This is a bug, not a feature.

Read the context of that, he said it was unintentional.


And no, the second part shows the airplane was absolutely controllable, had they been competent pilots and not button pushers. The Lion Air Capt was able to keep it safe / stable. His problem was a FO with dyslexia who couldn’t help with jack. In his desperation he gave the FO the controls so he could read the QRH himself. Unfortunately, he didn’t brief the incompetent FO to use the trim switch constantly. FO knew only to push/pull the yoke. All dead.

Ethiopian, stick shaker from the onset at takeoff and 3 times the CA (pilot flying) asked for the AP on! AP on. AP on. That tells you all you need to know that this is a button pushing crew, not an aviator crew. All dead.




More competent pilots should - and would - have handled it properly and made a safe landing. As was shown the day prior for Lion Air.
 
Read the context of that, he said it was unintentional.


And no, the second part shows the airplane was absolutely controllable, had they been competent pilots and not button pushers. The Lion Air Capt was able to keep it safe / stable.

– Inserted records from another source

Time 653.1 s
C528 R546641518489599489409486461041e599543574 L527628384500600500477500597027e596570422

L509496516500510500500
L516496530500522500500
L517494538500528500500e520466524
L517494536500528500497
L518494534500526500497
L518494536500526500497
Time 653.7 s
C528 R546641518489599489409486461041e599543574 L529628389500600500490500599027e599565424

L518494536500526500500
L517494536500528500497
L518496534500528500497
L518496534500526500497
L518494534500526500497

His problem was a FO with dyslexia who couldn’t help with jack. In his desperation he gave the FO the controls so he could read the QRH himself. Unfortunately, he didn’t brief the incompetent FO to use the trim switch constantly. FO knew only to push/pull the yoke. All dead.

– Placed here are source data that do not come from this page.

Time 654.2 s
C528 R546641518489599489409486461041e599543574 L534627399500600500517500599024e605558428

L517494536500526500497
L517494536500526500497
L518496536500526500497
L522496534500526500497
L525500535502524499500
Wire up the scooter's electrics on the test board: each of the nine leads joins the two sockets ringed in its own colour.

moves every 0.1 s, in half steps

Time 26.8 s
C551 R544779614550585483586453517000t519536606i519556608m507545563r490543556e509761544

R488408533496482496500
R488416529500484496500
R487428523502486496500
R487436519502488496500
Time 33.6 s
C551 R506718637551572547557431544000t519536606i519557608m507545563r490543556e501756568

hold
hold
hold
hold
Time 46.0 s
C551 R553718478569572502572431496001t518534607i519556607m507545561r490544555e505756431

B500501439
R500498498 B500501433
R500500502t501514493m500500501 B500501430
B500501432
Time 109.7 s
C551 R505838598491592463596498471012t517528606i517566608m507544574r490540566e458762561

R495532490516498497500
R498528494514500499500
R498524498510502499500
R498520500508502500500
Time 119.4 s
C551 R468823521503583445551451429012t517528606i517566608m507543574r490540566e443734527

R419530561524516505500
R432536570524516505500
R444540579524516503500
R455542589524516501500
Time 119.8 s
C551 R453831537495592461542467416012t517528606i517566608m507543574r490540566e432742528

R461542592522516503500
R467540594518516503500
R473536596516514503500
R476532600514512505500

Ethiopian, stick shaker from the onset at takeoff and 3 times the CA (pilot flying) asked for the AP on! AP on. AP on. That tells you all you need to know that this is a button pushing crew, not an aviator crew. All dead.




More competent pilots should - and would - have handled it properly and made a safe landing. As was shown the day prior for Lion Air.
While this is true, I don’t think it makes Boeing less culpable.
 
Perhaps lesser competent crews would have figured it out if they’d been told about it

But they were told. After Lion Air, the whole world knew about MCAS. There was a safety alert issued in regards to how to handle the situation. By then, pilots even knew that extending the flaps to 1 would stop MCAS. While I can see Lion Air, there really was no excuse for Ethiopian to happen. They should have cutout the stab trim switches sooner and pulled their throttles back to control the airplane's flight path. But again, this was a button pusher crew, and no where in their noggin did it compute to touch the thrust levers. "It's set where it needs to be!"